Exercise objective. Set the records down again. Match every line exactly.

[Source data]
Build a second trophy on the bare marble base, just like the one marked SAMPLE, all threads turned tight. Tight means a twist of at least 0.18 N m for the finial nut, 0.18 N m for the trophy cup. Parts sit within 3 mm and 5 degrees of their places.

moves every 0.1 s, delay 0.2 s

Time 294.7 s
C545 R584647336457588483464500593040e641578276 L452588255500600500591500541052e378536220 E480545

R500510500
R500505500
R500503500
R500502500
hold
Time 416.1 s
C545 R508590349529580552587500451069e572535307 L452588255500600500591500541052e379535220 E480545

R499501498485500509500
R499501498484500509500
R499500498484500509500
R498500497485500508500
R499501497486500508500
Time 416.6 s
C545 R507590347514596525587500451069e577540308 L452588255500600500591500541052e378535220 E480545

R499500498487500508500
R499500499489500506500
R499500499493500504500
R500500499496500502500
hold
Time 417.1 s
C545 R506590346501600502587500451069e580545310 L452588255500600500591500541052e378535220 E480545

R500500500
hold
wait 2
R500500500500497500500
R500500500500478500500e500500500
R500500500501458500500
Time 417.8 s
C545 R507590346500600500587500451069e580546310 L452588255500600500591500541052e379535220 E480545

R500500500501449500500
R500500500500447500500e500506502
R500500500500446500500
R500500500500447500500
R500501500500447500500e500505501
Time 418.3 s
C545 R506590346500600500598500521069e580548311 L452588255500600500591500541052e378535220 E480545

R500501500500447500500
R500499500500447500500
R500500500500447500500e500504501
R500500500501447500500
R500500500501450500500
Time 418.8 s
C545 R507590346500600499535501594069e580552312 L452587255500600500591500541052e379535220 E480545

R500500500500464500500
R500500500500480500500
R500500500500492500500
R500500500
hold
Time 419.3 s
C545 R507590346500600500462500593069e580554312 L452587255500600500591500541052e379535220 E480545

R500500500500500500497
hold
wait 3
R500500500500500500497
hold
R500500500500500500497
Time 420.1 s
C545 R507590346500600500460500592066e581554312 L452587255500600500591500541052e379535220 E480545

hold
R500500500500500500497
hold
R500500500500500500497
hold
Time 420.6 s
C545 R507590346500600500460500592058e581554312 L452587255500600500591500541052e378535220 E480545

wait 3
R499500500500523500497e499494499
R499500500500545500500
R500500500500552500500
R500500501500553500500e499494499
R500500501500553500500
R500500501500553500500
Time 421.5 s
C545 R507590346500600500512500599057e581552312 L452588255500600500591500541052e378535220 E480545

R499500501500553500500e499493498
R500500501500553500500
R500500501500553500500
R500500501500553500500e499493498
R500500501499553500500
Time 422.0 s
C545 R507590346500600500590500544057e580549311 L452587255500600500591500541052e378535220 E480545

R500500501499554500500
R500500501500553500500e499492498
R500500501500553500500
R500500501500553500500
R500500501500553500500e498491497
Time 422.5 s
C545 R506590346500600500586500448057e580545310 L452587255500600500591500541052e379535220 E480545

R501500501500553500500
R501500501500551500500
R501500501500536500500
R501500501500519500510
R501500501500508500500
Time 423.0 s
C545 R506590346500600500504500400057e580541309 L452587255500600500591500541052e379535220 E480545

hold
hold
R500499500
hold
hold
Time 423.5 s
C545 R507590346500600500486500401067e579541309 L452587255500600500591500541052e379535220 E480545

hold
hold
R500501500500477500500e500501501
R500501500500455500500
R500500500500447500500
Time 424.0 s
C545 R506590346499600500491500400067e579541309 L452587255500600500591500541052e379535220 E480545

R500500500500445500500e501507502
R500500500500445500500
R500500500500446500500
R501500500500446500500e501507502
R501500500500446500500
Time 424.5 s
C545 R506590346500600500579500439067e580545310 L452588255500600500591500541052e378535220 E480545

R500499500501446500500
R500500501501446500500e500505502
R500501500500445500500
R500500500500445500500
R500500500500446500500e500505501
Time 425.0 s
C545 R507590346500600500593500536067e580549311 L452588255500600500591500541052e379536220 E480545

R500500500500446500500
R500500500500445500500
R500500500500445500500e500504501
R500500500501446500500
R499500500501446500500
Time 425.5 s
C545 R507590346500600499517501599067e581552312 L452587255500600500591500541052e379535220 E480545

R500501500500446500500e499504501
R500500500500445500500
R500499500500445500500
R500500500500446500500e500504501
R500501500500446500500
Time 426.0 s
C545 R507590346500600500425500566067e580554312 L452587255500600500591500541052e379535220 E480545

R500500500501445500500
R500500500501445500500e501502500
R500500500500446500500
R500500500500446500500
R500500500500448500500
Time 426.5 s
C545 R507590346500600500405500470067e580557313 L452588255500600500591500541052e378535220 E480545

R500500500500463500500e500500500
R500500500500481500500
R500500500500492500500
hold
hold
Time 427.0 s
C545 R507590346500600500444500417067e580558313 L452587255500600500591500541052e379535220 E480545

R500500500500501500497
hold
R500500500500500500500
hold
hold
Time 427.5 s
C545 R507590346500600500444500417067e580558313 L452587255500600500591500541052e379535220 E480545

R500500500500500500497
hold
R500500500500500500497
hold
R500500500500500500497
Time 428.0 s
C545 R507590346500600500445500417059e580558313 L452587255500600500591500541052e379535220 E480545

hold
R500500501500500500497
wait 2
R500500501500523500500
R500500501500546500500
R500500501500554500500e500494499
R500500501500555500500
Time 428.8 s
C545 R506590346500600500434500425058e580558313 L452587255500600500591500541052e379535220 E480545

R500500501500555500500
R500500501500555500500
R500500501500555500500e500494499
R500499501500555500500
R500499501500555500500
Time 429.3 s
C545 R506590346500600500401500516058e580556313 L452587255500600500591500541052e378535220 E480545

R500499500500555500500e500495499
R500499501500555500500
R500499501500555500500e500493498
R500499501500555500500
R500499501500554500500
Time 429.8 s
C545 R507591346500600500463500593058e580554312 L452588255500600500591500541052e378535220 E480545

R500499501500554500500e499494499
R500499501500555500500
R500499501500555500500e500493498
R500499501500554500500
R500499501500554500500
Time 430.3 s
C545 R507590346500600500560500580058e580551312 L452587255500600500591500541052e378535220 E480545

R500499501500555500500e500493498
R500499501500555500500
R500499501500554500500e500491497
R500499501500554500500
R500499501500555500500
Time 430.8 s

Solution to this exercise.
Build a second trophy on the bare marble base, just like the one marked SAMPLE, all threads turned tight. Tight means a twist of at least 0.18 N m for the finial nut, 0.18 N m for the trophy cup. Parts sit within 3 mm and 5 degrees of their places.

moves every 0.1 s, delay 0.2 s

Time 294.7 s
C545 R584647336457588483464500593040e641578276 L452588255500600500591500541052e378536220 E480545

R500510500
R500505500
R500503500
R500502500
hold
Time 416.1 s
C545 R508590349529580552587500451069e572535307 L452588255500600500591500541052e379535220 E480545

R499501498485500509500
R499501498484500509500
R499500498484500509500
R498500497485500508500
R499501497486500508500
Time 416.6 s
C545 R507590347514596525587500451069e577540308 L452588255500600500591500541052e378535220 E480545

R499500498487500508500
R499500499489500506500
R499500499493500504500
R500500499496500502500
hold
Time 417.1 s
C545 R506590346501600502587500451069e580545310 L452588255500600500591500541052e378535220 E480545

R500500500
hold
wait 2
R500500500500497500500
R500500500500478500500e500500500
R500500500501458500500
Time 417.8 s
C545 R507590346500600500587500451069e580546310 L452588255500600500591500541052e379535220 E480545

R500500500501449500500
R500500500500447500500e500506502
R500500500500446500500
R500500500500447500500
R500501500500447500500e500505501
Time 418.3 s
C545 R506590346500600500598500521069e580548311 L452588255500600500591500541052e378535220 E480545

R500501500500447500500
R500499500500447500500
R500500500500447500500e500504501
R500500500501447500500
R500500500501450500500
Time 418.8 s
C545 R507590346500600499535501594069e580552312 L452587255500600500591500541052e379535220 E480545

R500500500500464500500
R500500500500480500500
R500500500500492500500
R500500500
hold
Time 419.3 s
C545 R507590346500600500462500593069e580554312 L452587255500600500591500541052e379535220 E480545

R500500500500500500497
hold
wait 3
R500500500500500500497
hold
R500500500500500500497
Time 420.1 s
C545 R507590346500600500460500592066e581554312 L452587255500600500591500541052e379535220 E480545

hold
R500500500500500500497
hold
R500500500500500500497
hold
Time 420.6 s
C545 R507590346500600500460500592058e581554312 L452587255500600500591500541052e378535220 E480545

wait 3
R499500500500523500497e499494499
R499500500500545500500
R500500500500552500500
R500500501500553500500e499494499
R500500501500553500500
R500500501500553500500
Time 421.5 s
C545 R507590346500600500512500599057e581552312 L452588255500600500591500541052e378535220 E480545

R499500501500553500500e499493498
R500500501500553500500
R500500501500553500500
R500500501500553500500e499493498
R500500501499553500500
Time 422.0 s
C545 R507590346500600500590500544057e580549311 L452587255500600500591500541052e378535220 E480545

R500500501499554500500
R500500501500553500500e499492498
R500500501500553500500
R500500501500553500500
R500500501500553500500e498491497
Time 422.5 s
C545 R506590346500600500586500448057e580545310 L452587255500600500591500541052e379535220 E480545

R501500501500553500500
R501500501500551500500
R501500501500536500500
R501500501500519500510
R501500501500508500500
Time 423.0 s
C545 R506590346500600500504500400057e580541309 L452587255500600500591500541052e379535220 E480545

hold
hold
R500499500
hold
hold
Time 423.5 s
C545 R507590346500600500486500401067e579541309 L452587255500600500591500541052e379535220 E480545

hold
hold
R500501500500477500500e500501501
R500501500500455500500
R500500500500447500500
Time 424.0 s
C545 R506590346499600500491500400067e579541309 L452587255500600500591500541052e379535220 E480545

R500500500500445500500e501507502
R500500500500445500500
R500500500500446500500
R501500500500446500500e501507502
R501500500500446500500
Time 424.5 s
C545 R506590346500600500579500439067e580545310 L452588255500600500591500541052e378535220 E480545

R500499500501446500500
R500500501501446500500e500505502
R500501500500445500500
R500500500500445500500
R500500500500446500500e500505501
Time 425.0 s
C545 R507590346500600500593500536067e580549311 L452588255500600500591500541052e379536220 E480545

R500500500500446500500
R500500500500445500500
R500500500500445500500e500504501
R500500500501446500500
R499500500501446500500
Time 425.5 s
C545 R507590346500600499517501599067e581552312 L452587255500600500591500541052e379535220 E480545

R500501500500446500500e499504501
R500500500500445500500
R500499500500445500500
R500500500500446500500e500504501
R500501500500446500500
Time 426.0 s
C545 R507590346500600500425500566067e580554312 L452587255500600500591500541052e379535220 E480545

R500500500501445500500
R500500500501445500500e501502500
R500500500500446500500
R500500500500446500500
R500500500500448500500
Time 426.5 s
C545 R507590346500600500405500470067e580557313 L452588255500600500591500541052e378535220 E480545

R500500500500463500500e500500500
R500500500500481500500
R500500500500492500500
hold
hold
Time 427.0 s
C545 R507590346500600500444500417067e580558313 L452587255500600500591500541052e379535220 E480545

R500500500500501500497
hold
R500500500500500500500
hold
hold
Time 427.5 s
C545 R507590346500600500444500417067e580558313 L452587255500600500591500541052e379535220 E480545

R500500500500500500497
hold
R500500500500500500497
hold
R500500500500500500497
Time 428.0 s
C545 R507590346500600500445500417059e580558313 L452587255500600500591500541052e379535220 E480545

hold
R500500501500500500497
wait 2
R500500501500523500500
R500500501500546500500
R500500501500554500500e500494499
R500500501500555500500
Time 428.8 s
C545 R506590346500600500434500425058e580558313 L452587255500600500591500541052e379535220 E480545

R500500501500555500500
R500500501500555500500
R500500501500555500500e500494499
R500499501500555500500
R500499501500555500500
Time 429.3 s
C545 R506590346500600500401500516058e580556313 L452587255500600500591500541052e378535220 E480545

R500499500500555500500e500495499
R500499501500555500500
R500499501500555500500e500493498
R500499501500555500500
R500499501500554500500
Time 429.8 s
C545 R507591346500600500463500593058e580554312 L452588255500600500591500541052e378535220 E480545

R500499501500554500500e499494499
R500499501500555500500
R500499501500555500500e500493498
R500499501500554500500
R500499501500554500500
Time 430.3 s
C545 R507590346500600500560500580058e580551312 L452587255500600500591500541052e378535220 E480545

R500499501500555500500e500493498
R500499501500555500500
R500499501500554500500e500491497
R500499501500554500500
R500499501500555500500
Time 430.8 s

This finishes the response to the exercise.